Blogging: 6 solid reasons your accountancy firm should be blogging

blogging for accountantsOne of the areas of greatest opportunity for accountancy firms (and, indeed, any professional service firm) is that of blogging.  Fortunately many of you are starting to realise this, and even if you aren’t doing it yet you know that you should be.

In a previous post, we’ve already mentioned some statistics about how blogging can bring you more leads.

Here is a little more education for you about why blogging is so critical for your accountancy firm, and how it can help you get more leads.

(Next week we’ll talk about the pros and cons of having a ghost writer for your blog – but feel free to ask us whether this could be helpful for you. It’s not for everyone.)

1. Blogging provides fresh content for your website.

This means you get found more quickly in the search engines.  Google wants to return search results to its users that are relevant, recent, and ethical.  So, if someone searches for “construction tax issues”, which is something mentioned on your accountancy firm’s website, but you haven’t produced any new content relating to these keywords in the past five years, you’ll be passed by for the new accountant on the block who has been blogging on tax issues for the construction industry every week for the past few months.

2. Regular blog posts give you something to share on social media engines.

We are constantly being asked whether we help accountancy firms with their social media.  We do, but not in the way you might expect.  We’ll first encourage you to develop a content marketing plan, or redesign your website so that it is focused on the visitor and not on you and your services. (To do this, we help you identify your niche or focus areas, even if you think you don’t have any.)  Once you have the bigger picture in place as to what you want to focus on, you can start blogging about those areas, those topics, those niches, and now you’ll have something to share on Twitter, Facebook, LinkedIn, Google Plus, and any other social media engines appropriate to your firm.  And the more you share, the more people visit your site….which takes us to our next point. Read on.

3. Blogging encourages people to visit your website more often.

That is, if you direct them to it.  This is the reason you need to have a blog built-in to your website, not an addendum or a separate site.  Once you are posting regularly to this blog (and you can post as often as you like, the more the better), you tell the world about it.  Not just social media, but by email.  Have a regular email update that gives just the highlights of the blog posts – the title and the first sentence or two – and encourages people to go from the email to your website – which brings us to our next point.  Or send out weekly or monthly tips and include a link to your site. Or consider vlogs (video blogging), which we’ll talk about next week.

4. Regular blogging helps draw in the kind of clients you want to work with.

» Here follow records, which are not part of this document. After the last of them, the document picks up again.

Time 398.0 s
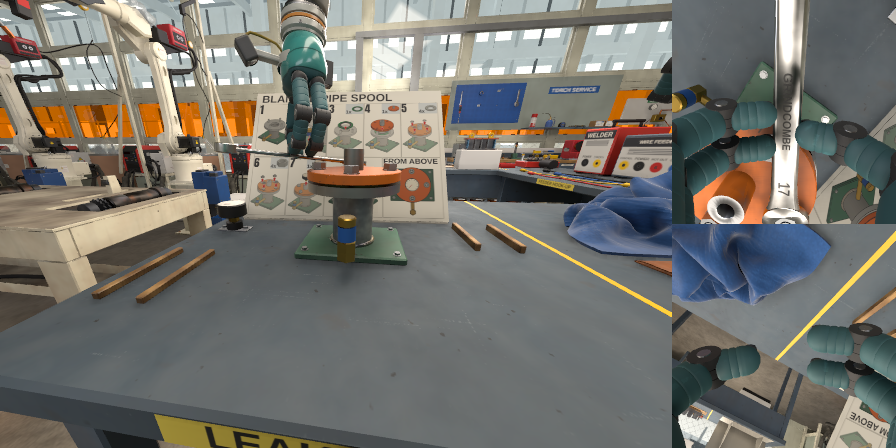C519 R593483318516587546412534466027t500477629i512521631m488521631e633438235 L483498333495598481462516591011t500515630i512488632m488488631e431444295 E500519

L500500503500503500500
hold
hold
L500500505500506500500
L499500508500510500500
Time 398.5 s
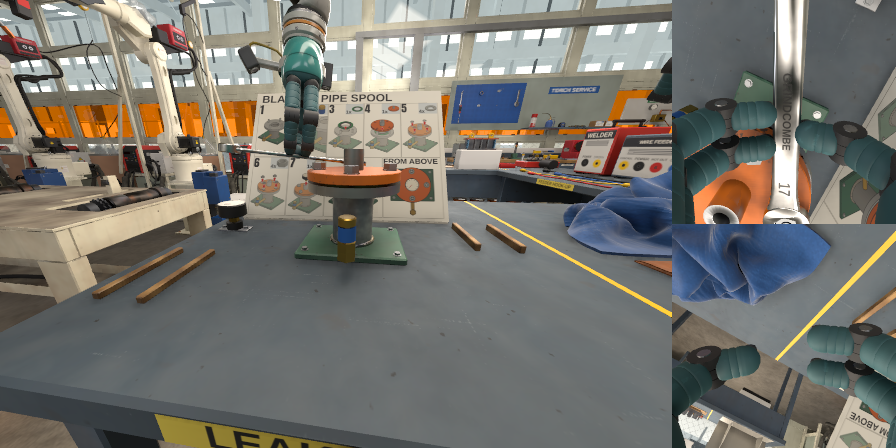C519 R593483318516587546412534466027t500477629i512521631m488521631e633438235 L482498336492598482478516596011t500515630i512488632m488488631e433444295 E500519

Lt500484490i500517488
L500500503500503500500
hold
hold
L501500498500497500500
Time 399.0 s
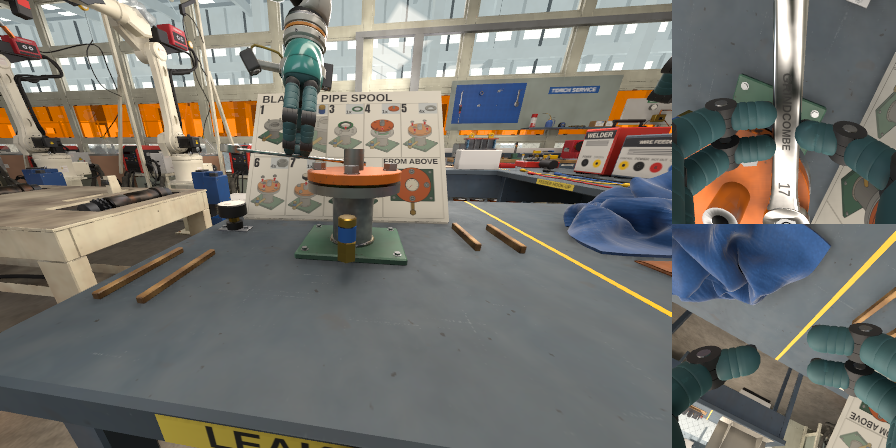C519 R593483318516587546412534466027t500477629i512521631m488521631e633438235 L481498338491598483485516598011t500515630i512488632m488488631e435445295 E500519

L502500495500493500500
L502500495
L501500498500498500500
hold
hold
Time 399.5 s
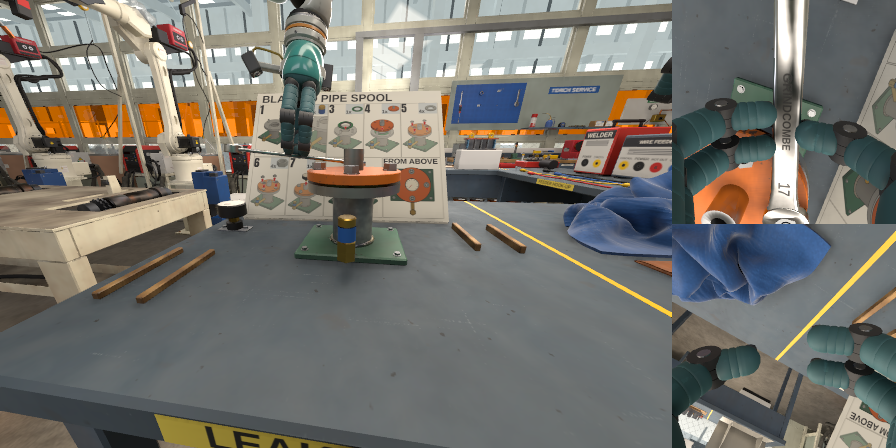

The more you blog about your areas of expertise, the more you will draw in the kind of people you want to work with.  One of the challenges many accountancy firms face is that of having to ‘weed out’ the prospects who are not the kind they want to work with.  This is different for every firm: for example, one of our clients in London love startups. They’ve got a great little package that startup companies love, and the firm has things so systemised that it is profitable for them.  Another firm we’re working with wouldn’t touch startups with a barge pole.  And that is fine!  To each their own.  But if you are blogging on the right kind of topics, then the right kind of people will find you (and the wrong kind will, hopefully, either not find you or will just drift away).  And if  the prospects you want like what you write, they will engage with you more (see the next point).

5. Blogging encourages people to engage with your website.

If your website is constructed properly, then you will have clear and simple calls to action, and visitors will engage with you and your firm. This is something many accountancy firm websites are still missing – even when they’re modern and fresh and clean and simple, with good images, it’s still all about you and your services.  The point of your website is not to share your services.  Fact is, most businesses have a pretty good idea of what an accountancy firm does, and what they need. They don’t want to read a list of things like accounts, tax, payroll, VAT, management consultancy, exit strategy.  They want to know that you understand their problems and their issues, and then they want to take a tiny little action to test the waters.  Things like an email signup, weekly tips, how-to videos, a webinar replay, live chat.  (I’ll do another marketing tip soon on the tiny little calls to action you can use.)

6. Blogging establishes you as an expert.

Most accountants are experts in helping businesses grow, but many have expertise in particular niche or industry areas. (You may not even realise this.)  Ask yourself, what are you constantly telling clients and prospects to be careful of, to consider, to do in their business?  What hot topics are you reading about?  What are you talking to your colleagues about on a regular basis? What problems have you been solving lately?  Blog about those, and the world will not only want to read about it, but will trust you as a thought leader in this area.

Happy blogging!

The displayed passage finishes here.